Noi italiani per molto tempo abbiamo avuto la tendenza a dare per scontata la nostra prospettiva di indagine e di analisi sul fenomeno, senza comprendere come la maggior parte dei dati e delle conoscenze che noi possediamo, manchino completamente nella formazione e nel vocabolario corrente dei nostri omologhi in altri paesi in Europa o in differenti continenti.
Per usare una metafora esemplificativa: spesso abbiamo esportato una ricetta già pronta per una torta senza verificare che si conoscessero e ci fossero gli ingredienti necessari per prepararla. Se non sai nemmeno cosa sia una mela come potresti cucinare una torta nella quale è l’ingrediente principale? Questo accade quando dall’Italia vengono richieste informazioni a procure o a centri studi di paesi contigui o distanti senza spiegare e specificare meglio a cosa facciamo riferimento, dimenticando o ignorando come nel loro contesto dinamiche e attività criminali vengano analizzate in maniera diversa e quanto non siano automatici collegamenti per noi usuali.

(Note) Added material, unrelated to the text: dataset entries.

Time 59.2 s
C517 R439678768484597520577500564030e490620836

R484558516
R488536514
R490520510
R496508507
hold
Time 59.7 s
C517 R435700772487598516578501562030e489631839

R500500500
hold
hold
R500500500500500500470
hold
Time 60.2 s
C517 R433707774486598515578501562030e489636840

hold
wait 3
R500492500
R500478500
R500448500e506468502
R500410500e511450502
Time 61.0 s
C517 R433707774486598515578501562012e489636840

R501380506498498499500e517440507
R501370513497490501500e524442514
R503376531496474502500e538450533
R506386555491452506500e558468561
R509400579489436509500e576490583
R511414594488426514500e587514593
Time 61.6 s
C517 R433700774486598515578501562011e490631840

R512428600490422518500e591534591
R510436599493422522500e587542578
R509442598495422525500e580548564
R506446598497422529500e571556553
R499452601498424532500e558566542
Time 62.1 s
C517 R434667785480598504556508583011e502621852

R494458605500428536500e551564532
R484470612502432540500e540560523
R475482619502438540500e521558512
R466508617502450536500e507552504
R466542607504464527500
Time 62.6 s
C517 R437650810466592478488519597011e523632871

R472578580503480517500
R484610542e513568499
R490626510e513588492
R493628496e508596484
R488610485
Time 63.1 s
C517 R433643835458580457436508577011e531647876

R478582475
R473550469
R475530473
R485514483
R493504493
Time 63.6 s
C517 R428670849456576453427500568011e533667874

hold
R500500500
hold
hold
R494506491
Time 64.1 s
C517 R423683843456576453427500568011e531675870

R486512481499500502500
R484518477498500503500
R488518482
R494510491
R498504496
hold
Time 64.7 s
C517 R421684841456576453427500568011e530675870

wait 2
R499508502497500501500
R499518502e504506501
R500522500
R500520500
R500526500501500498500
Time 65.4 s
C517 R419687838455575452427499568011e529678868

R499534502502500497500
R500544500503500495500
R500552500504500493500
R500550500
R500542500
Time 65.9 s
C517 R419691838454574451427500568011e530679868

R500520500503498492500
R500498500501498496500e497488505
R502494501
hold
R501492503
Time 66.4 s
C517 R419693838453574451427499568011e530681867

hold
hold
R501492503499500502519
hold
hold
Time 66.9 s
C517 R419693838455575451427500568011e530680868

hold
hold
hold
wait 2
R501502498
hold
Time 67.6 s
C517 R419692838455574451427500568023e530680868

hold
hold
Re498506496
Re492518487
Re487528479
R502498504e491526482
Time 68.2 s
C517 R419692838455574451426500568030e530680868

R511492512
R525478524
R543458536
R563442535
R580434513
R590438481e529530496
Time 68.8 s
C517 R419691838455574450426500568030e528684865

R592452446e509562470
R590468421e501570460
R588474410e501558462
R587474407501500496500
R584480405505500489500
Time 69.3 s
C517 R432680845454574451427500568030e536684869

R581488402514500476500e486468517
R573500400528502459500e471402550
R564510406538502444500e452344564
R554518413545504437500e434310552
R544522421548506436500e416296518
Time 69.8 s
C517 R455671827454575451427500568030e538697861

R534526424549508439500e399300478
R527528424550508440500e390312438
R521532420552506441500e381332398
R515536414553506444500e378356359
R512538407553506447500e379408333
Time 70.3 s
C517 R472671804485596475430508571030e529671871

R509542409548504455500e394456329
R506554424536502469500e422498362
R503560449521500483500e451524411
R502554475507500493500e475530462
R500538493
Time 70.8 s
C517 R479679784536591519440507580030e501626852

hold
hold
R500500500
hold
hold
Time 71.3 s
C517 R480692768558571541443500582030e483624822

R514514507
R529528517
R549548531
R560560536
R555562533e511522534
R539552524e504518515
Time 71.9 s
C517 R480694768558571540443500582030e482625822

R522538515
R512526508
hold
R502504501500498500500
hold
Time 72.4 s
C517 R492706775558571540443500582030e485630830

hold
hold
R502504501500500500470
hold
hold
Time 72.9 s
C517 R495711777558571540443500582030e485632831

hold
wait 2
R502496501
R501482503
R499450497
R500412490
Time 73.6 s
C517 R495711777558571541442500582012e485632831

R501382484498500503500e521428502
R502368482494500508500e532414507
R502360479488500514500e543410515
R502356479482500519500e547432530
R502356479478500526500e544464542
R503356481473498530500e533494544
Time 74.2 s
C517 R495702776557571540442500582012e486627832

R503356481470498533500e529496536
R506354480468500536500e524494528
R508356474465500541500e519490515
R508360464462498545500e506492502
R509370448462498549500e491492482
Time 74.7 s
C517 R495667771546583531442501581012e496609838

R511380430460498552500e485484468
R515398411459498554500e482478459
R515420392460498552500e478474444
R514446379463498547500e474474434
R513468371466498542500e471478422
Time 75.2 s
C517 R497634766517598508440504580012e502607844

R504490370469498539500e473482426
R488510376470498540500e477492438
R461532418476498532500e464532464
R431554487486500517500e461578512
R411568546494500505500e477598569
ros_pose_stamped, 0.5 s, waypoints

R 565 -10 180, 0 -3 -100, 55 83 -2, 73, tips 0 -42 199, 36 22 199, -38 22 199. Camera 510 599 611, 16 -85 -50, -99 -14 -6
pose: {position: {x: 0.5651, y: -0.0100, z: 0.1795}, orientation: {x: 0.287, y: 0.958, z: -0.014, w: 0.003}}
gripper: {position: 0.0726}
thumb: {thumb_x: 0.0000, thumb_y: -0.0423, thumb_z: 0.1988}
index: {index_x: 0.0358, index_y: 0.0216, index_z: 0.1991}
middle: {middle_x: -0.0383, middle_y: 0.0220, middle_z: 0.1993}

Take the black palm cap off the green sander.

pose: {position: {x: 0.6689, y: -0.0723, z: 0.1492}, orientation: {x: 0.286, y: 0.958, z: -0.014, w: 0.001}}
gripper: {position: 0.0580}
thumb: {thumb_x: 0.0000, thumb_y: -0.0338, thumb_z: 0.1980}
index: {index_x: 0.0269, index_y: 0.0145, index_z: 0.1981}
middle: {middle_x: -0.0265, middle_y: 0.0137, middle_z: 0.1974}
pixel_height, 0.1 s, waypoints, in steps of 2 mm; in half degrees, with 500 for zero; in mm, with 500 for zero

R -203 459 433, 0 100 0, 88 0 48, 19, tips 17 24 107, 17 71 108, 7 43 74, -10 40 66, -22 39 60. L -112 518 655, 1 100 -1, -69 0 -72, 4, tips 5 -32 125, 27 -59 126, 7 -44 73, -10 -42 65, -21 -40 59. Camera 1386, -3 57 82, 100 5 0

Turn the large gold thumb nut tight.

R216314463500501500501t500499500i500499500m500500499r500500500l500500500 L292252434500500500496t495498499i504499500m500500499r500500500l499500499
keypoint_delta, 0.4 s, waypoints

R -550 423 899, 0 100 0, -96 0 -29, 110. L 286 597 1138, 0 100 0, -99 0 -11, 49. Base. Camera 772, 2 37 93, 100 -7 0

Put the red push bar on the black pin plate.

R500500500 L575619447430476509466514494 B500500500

Per superare diffidenze e mancanze reciproche si stanno ottenendo ottimi risultati dalla conduzione di indagini in maniera condivisa tra le procure italiane e quelle dei paesi nei quali si vuole andare a intercettare le modalità di presenza e di azione delle organizzazioni criminali. È un lavoro che parte sin dalla ricetta nella quale devono essere chiari a tutti gli ingredienti e il modo di mescolarli per arrivare al risultato.
È necessario portare avanti questa modalità di condivisione e di chiarezza anche nel mondo della ricerca e degli studi sul fenomeno per evitare due tipi di rischi. Il primo fa riferimento alla mitologia della mafia italiana: l’interesse sul fenomeno da parte di alcune organizzazioni straniere vira sul glamour, quasi a considerare la presenza delle mafie con un’accezione positiva, ignorando completamente il senso e le conseguenze. Dall’altra parte c’è quello che si può definire il self monitoring: ci sono gruppi che osservano e schedano nomi e cognomi, collegando la provenienza da alcune zone del nostro paese e l’assonanza con riferimenti di rappresentanti di clan mafiosi. Ne scaturisce una forma di pregiudizio pericolosa.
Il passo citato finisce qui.